This is a guest post from Laura K. Curtis. Laura gave up a life writing dry academic papers for writing decidedly less dry short crime stories and novel-length romantic suspense and contemporary romance. A member of RWA, MWA, ITW, and Sisters in Crime, she has trouble settling into one genre. In 2015 alone, she has two romantic suspense novels—Echoes and Mind Games—from Penguin, a self-published contemporary in her “Goody’s Goodies” series about women who sell adult toys, and a short Gothic piece in Protectors 2: Heroes, an anthology to benefit PROTECT.org. Follow her on Twitter @laurakcurtis.
Romantic suspense is an odd hybrid. All the suspense of a thriller with the emotional punch of romance. The plot-driven thriller all mixed up with the character-driven romance. On their face, the two go together like…chocolate and garlic. Did you just make a face? I know I did. The keys to a delicious romantic suspense, as anyone who’s ever made roasted garlic truffles can tell you, are proportion and timing.
Despite what you may have heard elsewhere, there’s no formula to writing a romance of any kind, let alone a romantic suspense. No manual out there tells authors “the first kiss is by page thirty, first sex scene two-thirds of the way through.” We muddle through on our own, and every author has her own approach. Sometimes, the approach even differs book to book for the same author.
And sex and romance are not the same thing—just because two characters stop for a quickie on the side of the road when their getaway vehicle has broken down doesn’t mean they’ve developed a lasting emotional bond. Sexy thrillers are one thing; romantic suspense is another.
Here’s the basic division of ingredients for a sweet and savory romantic suspense: how a romance develops depends on the characters; when it develops depends on the plot. In some cases, the protagonists come to an author first. Their relationship, their personalities, their internal conflict. But in others, the setup—a world about to be destroyed by a lunatic with a bioweapon, a serial killer stalking blonde women through Chicago—calls the author, and the external conflict is then populated with the appropriate characters to drive it forward.

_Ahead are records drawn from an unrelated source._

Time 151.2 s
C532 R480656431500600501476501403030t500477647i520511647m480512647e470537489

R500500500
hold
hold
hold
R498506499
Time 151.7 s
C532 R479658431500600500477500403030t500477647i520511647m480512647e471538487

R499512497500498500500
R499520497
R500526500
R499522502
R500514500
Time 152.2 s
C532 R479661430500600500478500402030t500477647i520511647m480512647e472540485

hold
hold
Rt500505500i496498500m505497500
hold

Romantic suspense that takes the “end of the world” road doesn’t leave much time for the protagonists to develop a romance. High-key action is fantastic for personal heroism, not so great for love. In this type of plot, sex frequently comes before deep emotion. It is desire (often with a healthy dose of adrenaline), not affection, that causes the protagonists to seek out time alone, and they get to know and care for one another partially as a result of taking that time.
On the other hand, in romantic suspense of the more personal type (the stalking serial killer, for example), the pacing is frequently slower. A relationship between characters who are working together in enforced proximity where there is a great deal of “downtime” can develop more slowly, in a more traditionally romantic vein.

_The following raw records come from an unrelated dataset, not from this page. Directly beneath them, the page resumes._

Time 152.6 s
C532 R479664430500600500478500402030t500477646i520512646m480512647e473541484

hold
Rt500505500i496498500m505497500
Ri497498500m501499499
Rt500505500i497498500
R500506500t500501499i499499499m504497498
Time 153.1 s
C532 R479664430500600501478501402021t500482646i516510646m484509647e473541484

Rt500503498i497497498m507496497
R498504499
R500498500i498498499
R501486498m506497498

And lastly there is the “reunion romance.” Action movies depend almost exclusively on this so that they don’t have to worry about developing romance. In the reunion romance, the characters have known each other in the past and at least one has always loved the other. Think, for example, of Die Hard. An out and out thriller, it’s also a favorite of romance fans and contains arguably one of the most romantic lines in any movie: “She’s heard me say ‘I love you’ a thousand times. She’s never heard me say I’m sorry.”

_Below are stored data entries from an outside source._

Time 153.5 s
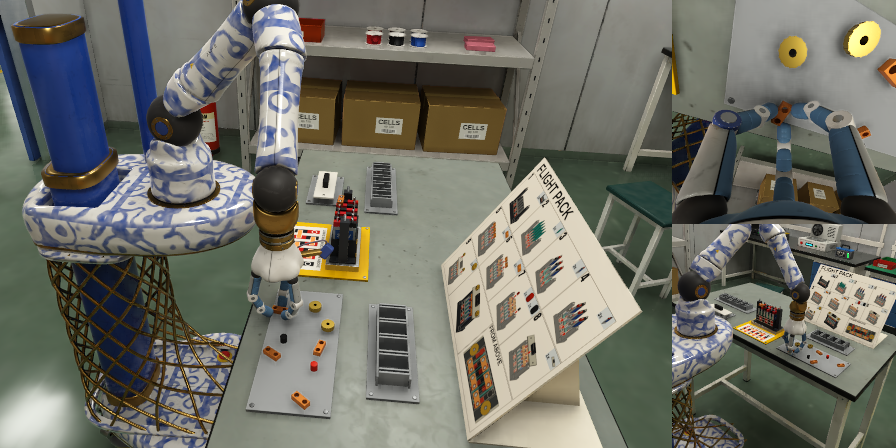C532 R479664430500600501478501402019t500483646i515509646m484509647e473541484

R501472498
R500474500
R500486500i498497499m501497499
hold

In Die Hard you had an example of two people in love who just needed to remember that love. In the original Terminator, James Cameron worked with the trope of the hero who’s been in love with the heroine forever. (Pretty much literally, since he comes from the future.) That particular plot conflates the end of the heroine’s life with the end of the world. If she dies, so does everyone else. It’s hugely effective, but doesn’t leave much time for romance. And she needs a romance. Without the romance, the world ends. Allowing the hero to have heard about her, fallen in love with her long before meeting her, gives him some latitude.
As with most books, there’s no “one right way” to do romantic suspense. Pick up a book by Carolyn Crane and your experience will be totally different than if you pick up one by Laura Griffin. But either way, you’ll get thrills, chills, and sweet, sweet love.